Another cause of utopian thought is the collapse of the Soviet Union and its allies. Except for North Korea and Cuba, there is not a country in the world that doesn't seem to be galloping at full speed into the capitalist sphere. As this anti-capitalist reality becomes part of history, it is tempting to create an alternative reality where none of the contradictions of "existing socialism" existed.
This is fundamentally an ahistorical approach and will yield very little useful new political guidelines about how to achieve socialism in the future. These answers will not come out of utopian fantasies, but in further analysis of the historical reasons underlying the collapse of the USSR. In-depth analysis by serious scholars such as Moshe Lewin focus on the structural problems, not on statements made by Lenin and Trotsky made on management wrenched out of context.
The biggest problem, of course, is the socialist project itself. What sense does it make to think in terms of scientific socialism when the working-class as we know it is not the same class that created the Paris Commune. If we had something like the Paris Commune in the last 50 years or so in one of the advanced capitalist countries, left economists would be thinking about ways that such an experience could be replicated. Since we lack such an example, we console ourselves with fantasies of a good society instead.
My goal in writing this is not to stop people from continuing with their utopian dreaming. I have been thinking about the issues since 1979 when an old friend of mine from my Trotskyist days mentioned to me that one of our leading theorists (a big fish in a little pond) by the name of Les Evans had resigned and entered graduate school. Apparently he had become disillusioned with Trotskyism and wanted to study alternatives. One of these alternatives, according to my friend, was market socialism. He had come to the conclusion that some element of individual ownership of property was necessary to forestall dictatorship. My response was to simply state that this would seem to go against the grain of history, in which all private ownership was being concentrated into fewer and fewer hands. I remember thinking to myself at the time, "how utopian".
When I discovered the Internet about 3 years ago, I ran into an incredible firestorm of utopian thought. There has not been a month that I have not been on PEN-L or a Spoons list that I have not heard a defense of Cockshott-Cottrell, Albert-Hahnel, Schweickart, etc. I always accepted this debate as differences within Marxism.

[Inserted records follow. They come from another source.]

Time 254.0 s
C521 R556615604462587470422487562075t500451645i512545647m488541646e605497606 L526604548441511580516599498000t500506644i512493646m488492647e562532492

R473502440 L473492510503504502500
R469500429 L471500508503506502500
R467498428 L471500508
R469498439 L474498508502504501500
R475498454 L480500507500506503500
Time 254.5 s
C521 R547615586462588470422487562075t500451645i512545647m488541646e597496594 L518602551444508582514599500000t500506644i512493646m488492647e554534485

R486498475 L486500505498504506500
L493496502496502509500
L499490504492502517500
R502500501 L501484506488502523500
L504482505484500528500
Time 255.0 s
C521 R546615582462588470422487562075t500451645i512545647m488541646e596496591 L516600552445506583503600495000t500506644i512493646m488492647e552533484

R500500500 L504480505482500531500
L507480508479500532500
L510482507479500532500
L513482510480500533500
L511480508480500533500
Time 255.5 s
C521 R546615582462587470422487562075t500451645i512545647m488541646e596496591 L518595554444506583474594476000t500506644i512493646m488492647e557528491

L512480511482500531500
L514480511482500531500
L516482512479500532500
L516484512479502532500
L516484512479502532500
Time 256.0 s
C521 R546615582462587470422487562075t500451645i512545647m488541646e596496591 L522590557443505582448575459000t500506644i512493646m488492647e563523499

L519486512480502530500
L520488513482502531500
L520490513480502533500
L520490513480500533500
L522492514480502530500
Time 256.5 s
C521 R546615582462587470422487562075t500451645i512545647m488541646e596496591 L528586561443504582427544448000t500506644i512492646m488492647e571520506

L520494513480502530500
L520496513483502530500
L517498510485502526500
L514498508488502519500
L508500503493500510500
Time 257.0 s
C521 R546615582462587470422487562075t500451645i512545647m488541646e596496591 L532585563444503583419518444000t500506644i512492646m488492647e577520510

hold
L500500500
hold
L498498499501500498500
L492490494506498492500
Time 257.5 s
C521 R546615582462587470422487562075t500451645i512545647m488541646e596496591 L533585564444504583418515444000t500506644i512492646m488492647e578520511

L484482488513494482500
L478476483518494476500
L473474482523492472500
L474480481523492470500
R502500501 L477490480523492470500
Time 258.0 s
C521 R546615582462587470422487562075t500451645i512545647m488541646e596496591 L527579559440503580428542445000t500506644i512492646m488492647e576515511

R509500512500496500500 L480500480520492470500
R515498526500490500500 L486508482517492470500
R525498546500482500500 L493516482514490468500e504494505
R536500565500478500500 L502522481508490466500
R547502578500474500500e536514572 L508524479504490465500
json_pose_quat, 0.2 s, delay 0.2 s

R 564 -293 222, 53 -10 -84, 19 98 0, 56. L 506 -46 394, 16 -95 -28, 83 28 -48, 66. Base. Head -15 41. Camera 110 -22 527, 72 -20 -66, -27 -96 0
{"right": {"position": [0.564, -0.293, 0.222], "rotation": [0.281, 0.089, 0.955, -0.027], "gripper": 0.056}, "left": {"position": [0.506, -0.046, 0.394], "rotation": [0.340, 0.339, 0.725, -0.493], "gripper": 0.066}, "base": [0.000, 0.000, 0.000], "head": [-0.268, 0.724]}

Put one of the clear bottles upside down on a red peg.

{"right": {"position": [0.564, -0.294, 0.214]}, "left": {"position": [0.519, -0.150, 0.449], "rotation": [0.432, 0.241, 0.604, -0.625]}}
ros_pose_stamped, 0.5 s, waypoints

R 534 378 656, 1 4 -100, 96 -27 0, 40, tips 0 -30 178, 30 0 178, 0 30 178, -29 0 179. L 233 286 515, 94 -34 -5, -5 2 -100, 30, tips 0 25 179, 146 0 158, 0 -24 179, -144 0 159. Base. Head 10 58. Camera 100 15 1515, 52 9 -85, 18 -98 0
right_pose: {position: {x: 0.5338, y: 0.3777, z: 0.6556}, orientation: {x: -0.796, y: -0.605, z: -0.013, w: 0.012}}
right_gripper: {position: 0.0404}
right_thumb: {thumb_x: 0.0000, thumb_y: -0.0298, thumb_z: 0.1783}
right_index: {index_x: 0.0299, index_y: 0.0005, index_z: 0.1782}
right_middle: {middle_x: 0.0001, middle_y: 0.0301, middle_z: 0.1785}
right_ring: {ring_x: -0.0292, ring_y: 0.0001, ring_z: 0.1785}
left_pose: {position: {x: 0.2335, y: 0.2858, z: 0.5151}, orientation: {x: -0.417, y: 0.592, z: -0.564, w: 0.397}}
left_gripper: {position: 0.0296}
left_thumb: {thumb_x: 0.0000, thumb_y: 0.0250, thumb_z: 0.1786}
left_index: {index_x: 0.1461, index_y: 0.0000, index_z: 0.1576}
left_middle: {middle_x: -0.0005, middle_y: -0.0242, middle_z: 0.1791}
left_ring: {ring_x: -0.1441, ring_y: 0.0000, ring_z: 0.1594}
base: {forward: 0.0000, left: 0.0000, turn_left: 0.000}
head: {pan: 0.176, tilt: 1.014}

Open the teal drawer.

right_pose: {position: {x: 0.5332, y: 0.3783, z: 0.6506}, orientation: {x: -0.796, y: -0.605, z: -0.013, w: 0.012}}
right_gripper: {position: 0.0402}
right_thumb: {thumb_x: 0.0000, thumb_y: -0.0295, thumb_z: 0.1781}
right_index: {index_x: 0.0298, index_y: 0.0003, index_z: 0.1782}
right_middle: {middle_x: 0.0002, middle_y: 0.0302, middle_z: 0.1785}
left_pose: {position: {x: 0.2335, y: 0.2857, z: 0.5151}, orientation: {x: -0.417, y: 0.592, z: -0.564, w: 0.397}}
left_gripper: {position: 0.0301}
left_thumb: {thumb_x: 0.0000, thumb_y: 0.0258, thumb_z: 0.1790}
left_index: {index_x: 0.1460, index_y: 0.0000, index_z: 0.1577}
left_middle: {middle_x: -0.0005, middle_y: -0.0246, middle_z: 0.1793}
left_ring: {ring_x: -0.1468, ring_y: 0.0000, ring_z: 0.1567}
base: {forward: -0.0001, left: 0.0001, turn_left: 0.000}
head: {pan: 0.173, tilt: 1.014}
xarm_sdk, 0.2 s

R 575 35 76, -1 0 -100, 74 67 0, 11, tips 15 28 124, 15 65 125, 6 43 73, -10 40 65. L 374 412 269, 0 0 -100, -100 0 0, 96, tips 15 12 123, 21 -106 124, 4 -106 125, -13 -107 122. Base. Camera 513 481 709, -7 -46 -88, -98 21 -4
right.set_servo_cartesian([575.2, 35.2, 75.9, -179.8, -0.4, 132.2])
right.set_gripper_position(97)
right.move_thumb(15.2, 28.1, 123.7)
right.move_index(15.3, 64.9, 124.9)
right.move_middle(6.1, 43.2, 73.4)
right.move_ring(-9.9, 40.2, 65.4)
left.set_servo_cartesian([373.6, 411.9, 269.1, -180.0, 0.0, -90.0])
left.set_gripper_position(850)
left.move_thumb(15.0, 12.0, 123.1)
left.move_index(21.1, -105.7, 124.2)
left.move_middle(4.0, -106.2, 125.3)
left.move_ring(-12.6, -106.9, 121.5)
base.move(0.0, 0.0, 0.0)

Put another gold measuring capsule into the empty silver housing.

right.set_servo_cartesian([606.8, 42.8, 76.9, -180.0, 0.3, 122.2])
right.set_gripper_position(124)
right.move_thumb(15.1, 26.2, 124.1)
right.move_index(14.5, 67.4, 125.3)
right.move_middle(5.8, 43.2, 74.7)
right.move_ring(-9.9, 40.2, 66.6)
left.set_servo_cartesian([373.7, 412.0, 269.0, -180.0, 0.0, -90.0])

I no longer do. With all due respect to the good people who are involved in these projects, I now regard them as being involved with utopian thinking. Jim Devine is correct. Marx and Engels did respect what they were doing since utopian publications, with their "hatred for every principle of existing society", are full of "the most valuable materials of the enlightenment of the working-class." I would continue to urge people to read Cockshott-Cottrell's "Toward a New Socialism", my favorite utopian exercise. What I would no longer do is classify them as examples of Marxist thought, which has its object the critique of capitalist society in order to facilitate its destruction.